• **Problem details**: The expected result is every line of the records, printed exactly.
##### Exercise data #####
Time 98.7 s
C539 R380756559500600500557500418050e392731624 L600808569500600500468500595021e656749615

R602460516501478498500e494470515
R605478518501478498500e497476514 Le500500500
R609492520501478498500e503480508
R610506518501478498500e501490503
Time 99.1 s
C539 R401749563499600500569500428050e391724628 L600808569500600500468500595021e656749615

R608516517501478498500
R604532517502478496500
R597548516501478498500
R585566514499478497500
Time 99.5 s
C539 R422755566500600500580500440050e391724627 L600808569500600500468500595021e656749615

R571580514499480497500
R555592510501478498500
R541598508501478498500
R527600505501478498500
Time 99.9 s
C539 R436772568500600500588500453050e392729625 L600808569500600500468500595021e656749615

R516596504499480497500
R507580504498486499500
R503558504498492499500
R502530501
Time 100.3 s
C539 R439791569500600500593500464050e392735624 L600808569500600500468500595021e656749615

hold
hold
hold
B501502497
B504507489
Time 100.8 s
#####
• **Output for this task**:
Time 98.7 s
C539 R380756559500600500557500418050e392731624 L600808569500600500468500595021e656749615

R602460516501478498500e494470515
R605478518501478498500e497476514 Le500500500
R609492520501478498500e503480508
R610506518501478498500e501490503
Time 99.1 s
C539 R401749563499600500569500428050e391724628 L600808569500600500468500595021e656749615

R608516517501478498500
R604532517502478496500
R597548516501478498500
R585566514499478497500
Time 99.5 s
C539 R422755566500600500580500440050e391724627 L600808569500600500468500595021e656749615

R571580514499480497500
R555592510501478498500
R541598508501478498500
R527600505501478498500
Time 99.9 s
C539 R436772568500600500588500453050e392729625 L600808569500600500468500595021e656749615

R516596504499480497500
R507580504498486499500
R503558504498492499500
R502530501
Time 100.3 s
C539 R439791569500600500593500464050e392735624 L600808569500600500468500595021e656749615

hold
hold
hold
B501502497
B504507489
Time 100.8 s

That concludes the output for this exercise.